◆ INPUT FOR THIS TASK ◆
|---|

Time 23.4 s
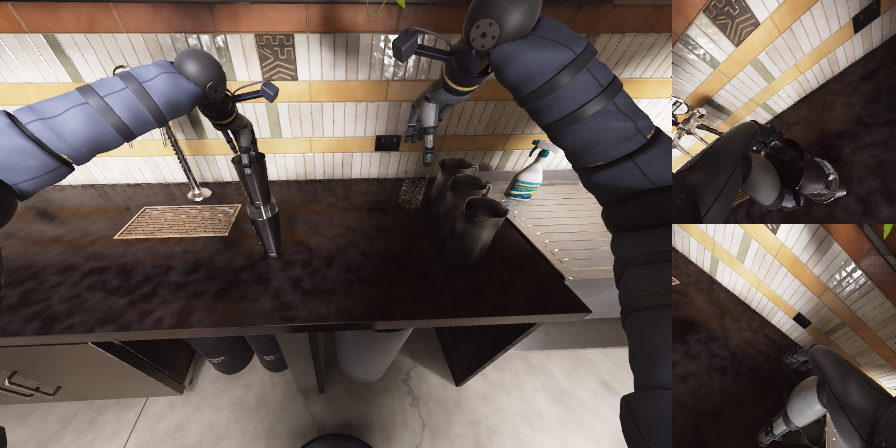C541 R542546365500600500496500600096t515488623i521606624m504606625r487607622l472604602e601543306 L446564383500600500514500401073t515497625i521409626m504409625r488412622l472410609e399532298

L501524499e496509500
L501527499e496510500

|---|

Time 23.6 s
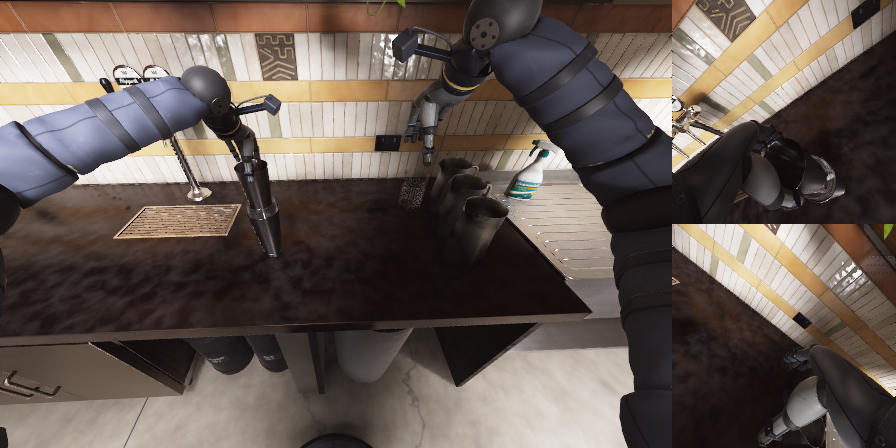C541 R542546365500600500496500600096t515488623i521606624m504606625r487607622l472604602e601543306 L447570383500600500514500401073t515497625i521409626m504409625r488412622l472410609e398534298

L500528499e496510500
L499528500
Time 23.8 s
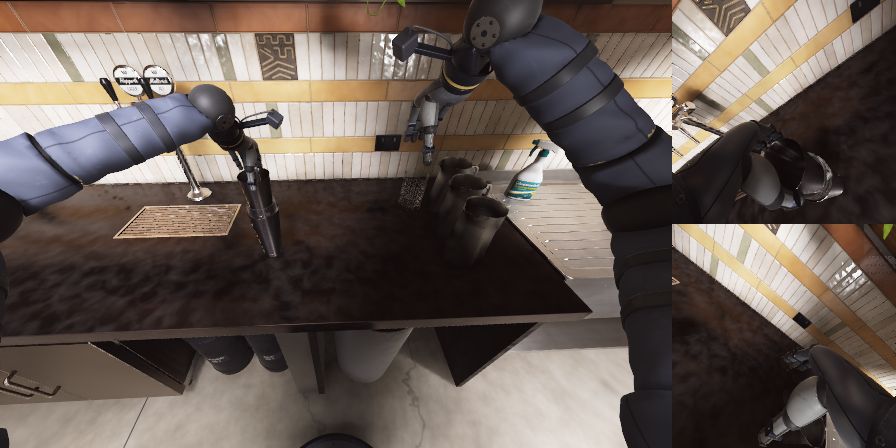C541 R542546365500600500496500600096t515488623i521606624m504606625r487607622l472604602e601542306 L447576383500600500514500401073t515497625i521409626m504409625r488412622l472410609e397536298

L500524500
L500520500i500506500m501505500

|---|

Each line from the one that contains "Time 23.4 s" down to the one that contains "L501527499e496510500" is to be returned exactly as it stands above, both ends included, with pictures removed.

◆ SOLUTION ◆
Time 23.4 s
C541 R542546365500600500496500600096t515488623i521606624m504606625r487607622l472604602e601543306 L446564383500600500514500401073t515497625i521409626m504409625r488412622l472410609e399532298

L501524499e496509500
L501527499e496510500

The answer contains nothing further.